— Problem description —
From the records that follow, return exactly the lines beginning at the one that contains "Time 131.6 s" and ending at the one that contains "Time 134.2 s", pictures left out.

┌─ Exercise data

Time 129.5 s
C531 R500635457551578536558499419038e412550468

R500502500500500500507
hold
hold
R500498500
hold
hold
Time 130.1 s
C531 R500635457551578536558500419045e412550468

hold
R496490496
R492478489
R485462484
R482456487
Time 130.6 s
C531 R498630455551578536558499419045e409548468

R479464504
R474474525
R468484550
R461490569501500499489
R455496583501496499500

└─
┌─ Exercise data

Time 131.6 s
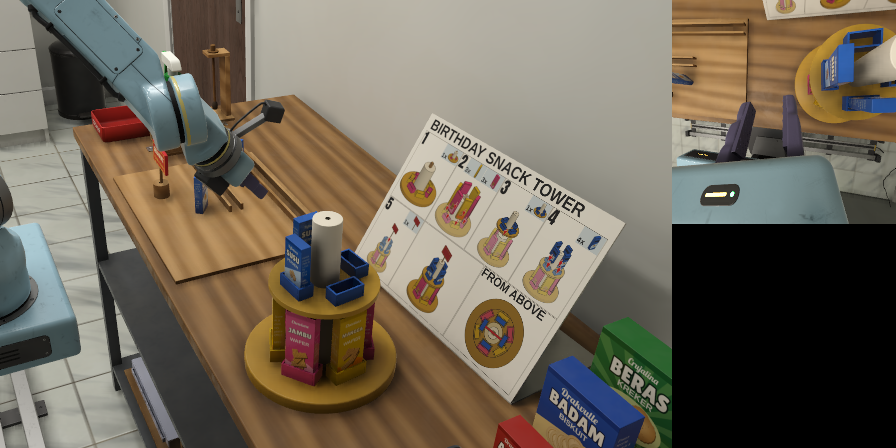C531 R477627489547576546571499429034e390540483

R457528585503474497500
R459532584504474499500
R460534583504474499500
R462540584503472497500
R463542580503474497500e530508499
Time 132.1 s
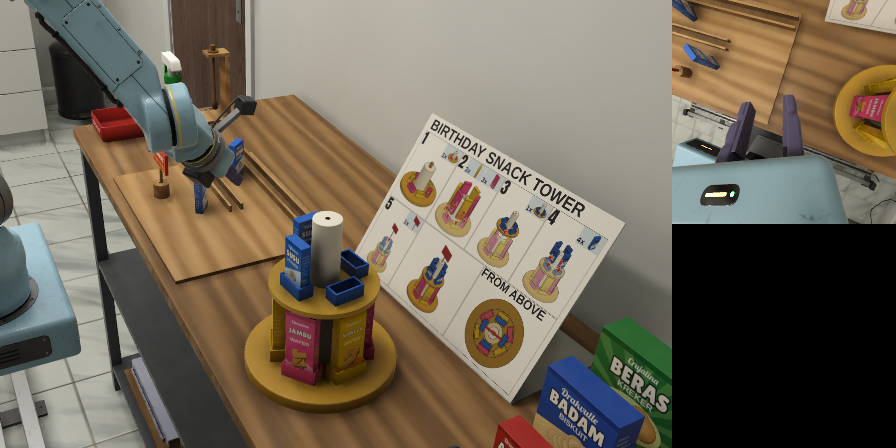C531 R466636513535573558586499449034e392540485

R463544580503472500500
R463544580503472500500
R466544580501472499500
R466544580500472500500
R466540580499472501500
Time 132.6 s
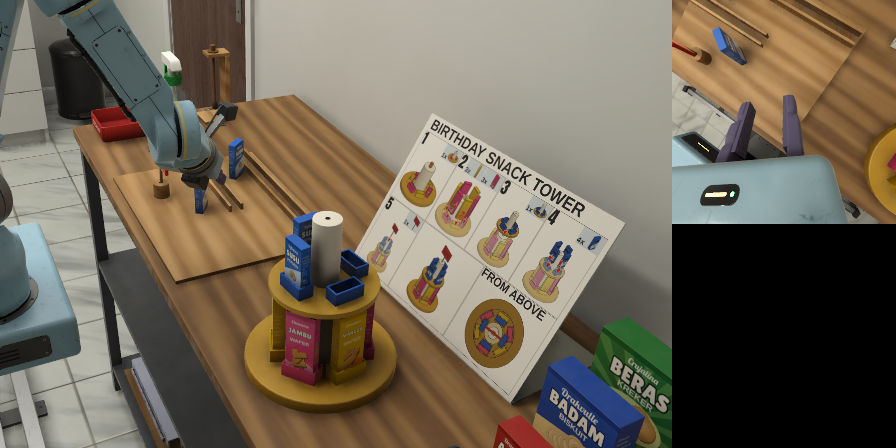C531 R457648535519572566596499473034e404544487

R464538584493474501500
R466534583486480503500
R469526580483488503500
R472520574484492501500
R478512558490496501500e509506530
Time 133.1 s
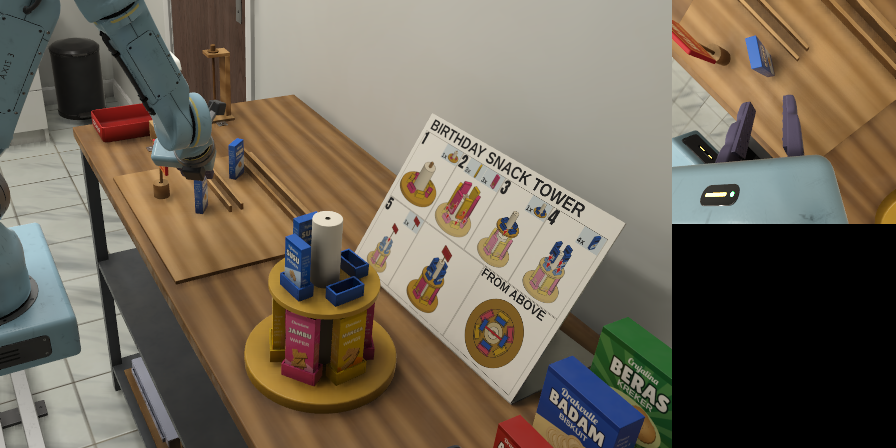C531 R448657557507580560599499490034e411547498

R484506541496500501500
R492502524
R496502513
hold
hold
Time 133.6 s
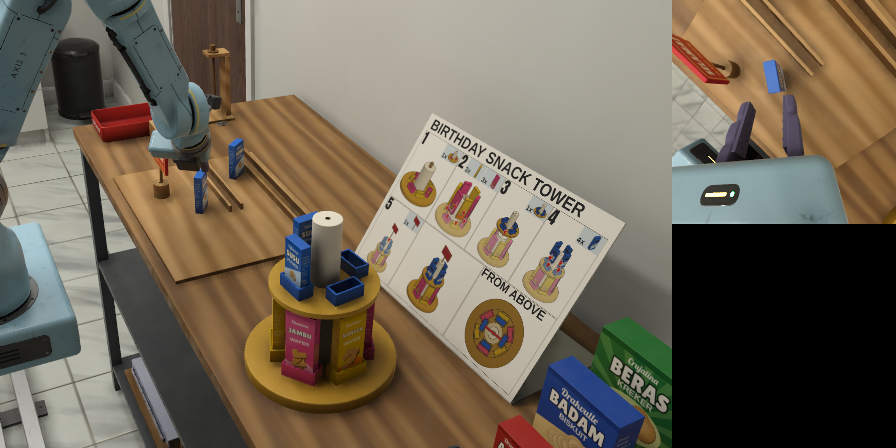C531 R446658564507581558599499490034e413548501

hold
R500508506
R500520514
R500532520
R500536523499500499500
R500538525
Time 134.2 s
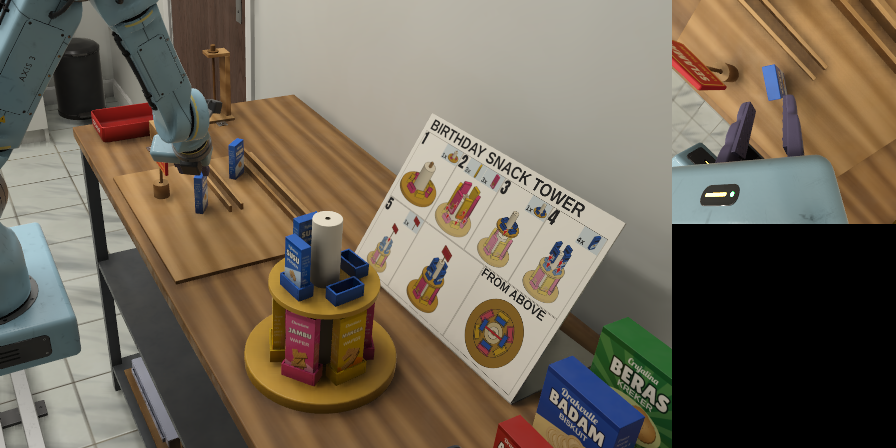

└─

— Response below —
Time 131.6 s
C531 R477627489547576546571499429034e390540483

R457528585503474497500
R459532584504474499500
R460534583504474499500
R462540584503472497500
R463542580503474497500e530508499
Time 132.1 s
C531 R466636513535573558586499449034e392540485

R463544580503472500500
R463544580503472500500
R466544580501472499500
R466544580500472500500
R466540580499472501500
Time 132.6 s
C531 R457648535519572566596499473034e404544487

R464538584493474501500
R466534583486480503500
R469526580483488503500
R472520574484492501500
R478512558490496501500e509506530
Time 133.1 s
C531 R448657557507580560599499490034e411547498

R484506541496500501500
R492502524
R496502513
hold
hold
Time 133.6 s
C531 R446658564507581558599499490034e413548501

hold
R500508506
R500520514
R500532520
R500536523499500499500
R500538525
Time 134.2 s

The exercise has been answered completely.